Большевизм смахнул все прошлое -- с тем хорошим, что в нем было, но и с тем плохим, что в нем было. Сокрушаться об исчезновении хорошего -- бесполезная трата чувствительности; но осознание плохого, оценка его и закаление себя в ненависти к этому плохому -- есть воспитательный долг тех, кто хочет работать над восстановлением достойного отечества. Не для того большевизм все опрокинул, не для того на месте лицемерия поставил цинизм, чтобы мы на пустом месте этого цинизма восстановляли лицемерие.

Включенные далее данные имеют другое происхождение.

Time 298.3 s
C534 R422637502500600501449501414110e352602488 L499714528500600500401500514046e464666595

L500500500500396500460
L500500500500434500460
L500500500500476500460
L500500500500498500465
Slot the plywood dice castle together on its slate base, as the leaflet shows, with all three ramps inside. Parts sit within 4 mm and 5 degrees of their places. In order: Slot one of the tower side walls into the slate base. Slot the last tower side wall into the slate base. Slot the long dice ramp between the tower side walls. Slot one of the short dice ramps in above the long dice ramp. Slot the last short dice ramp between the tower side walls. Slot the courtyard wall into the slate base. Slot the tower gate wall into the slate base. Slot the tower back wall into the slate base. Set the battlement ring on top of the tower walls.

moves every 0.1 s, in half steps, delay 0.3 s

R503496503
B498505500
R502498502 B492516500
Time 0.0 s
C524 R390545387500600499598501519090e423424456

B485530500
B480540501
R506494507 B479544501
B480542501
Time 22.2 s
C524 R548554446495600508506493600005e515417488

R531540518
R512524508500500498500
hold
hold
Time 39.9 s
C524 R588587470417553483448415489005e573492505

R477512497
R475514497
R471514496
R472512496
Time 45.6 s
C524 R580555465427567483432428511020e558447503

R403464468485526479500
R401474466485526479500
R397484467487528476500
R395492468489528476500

Так думаю я, сидя в холодной, уплотненной квартирке Шереметевского переулка в Москве, в то время как там, за рубежом, происходят совещания: претенденты, бывшие министры, бывшие думцы, епископы, журналисты... В квартиру вчера вселили проститутку; комендант ходил по коридору и кричал: "Если не поставите ей кровати, в двадцать четыре часа вы будете выселены". У нее ночевали две женщины и мужчина; песни до трех часов ночи... В коридоре напротив меня женщина с четырьмя детьми -- с семи часов утра визг и гам... Ухожу в прошлое. Пишу. Даже картины прошлых грехов дают утешение от окружающей действительности. В них побудительная сила, побуждение к работе -- все-таки жизнь; здесь кругом одно умиранье, надвигающаяся смерть... Ухожу в прошлое.

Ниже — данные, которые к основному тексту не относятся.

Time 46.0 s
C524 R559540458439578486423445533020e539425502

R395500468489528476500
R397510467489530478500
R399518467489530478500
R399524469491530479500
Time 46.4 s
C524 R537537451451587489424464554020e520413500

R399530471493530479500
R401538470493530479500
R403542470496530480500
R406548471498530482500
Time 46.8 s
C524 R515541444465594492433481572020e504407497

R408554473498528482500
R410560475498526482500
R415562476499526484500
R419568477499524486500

Хочу теперь рассказать, как вопросы, затронутые в предыдущей главе, отразились в нашей семье.
ГЛАВА 7
Княгиня
Это было в Риме. Я сидел у одного католического священника и читал ему русскую рукопись. Он не знал, кто я такой. Почему я к нему попал и какую рукопись читал, это будет сказано в своем месте. Он слушал и вдруг прервал меня:
– - Это большой богослов писал.
– - А если я вам скажу, что это писала женщина? Он посмотрел на меня, его глаза расширились:
– - Так это княгиня Волконская!
– - Да.
Моя мать написала две книги по церковным вопросам. Одна называлась "О церкви" и была напечатана в Берлине приблизительно в 1887 году. Другая -- "Церковное предание и русская богословская литература" -- вышла во Фрейбурге через год после ее смерти, в 1898 году. Я не буду излагать содержание этих трудов и превращать страницы моих воспоминаний в богословский трактат или в арену церковной полемики; но я хочу обрисовать смысл этих книг, указать место, какое они занимают в биографии автора, как принципы, руководившие пером его, сказались в жизни и что дало столкновение этих принципов с действовавшими тогда течениями общественной и правительственной мысли. Имя моей матери, ее книги, то, что по поводу этих книг писалось, что разыгралось вокруг нее в момент ее смерти, -- все это заслуживает внимания исследователя русского общественного мышления. Смотрю на дальнейшие строки не как на семейные воспоминания, а как на материал, который предлагаю будущему исследователю.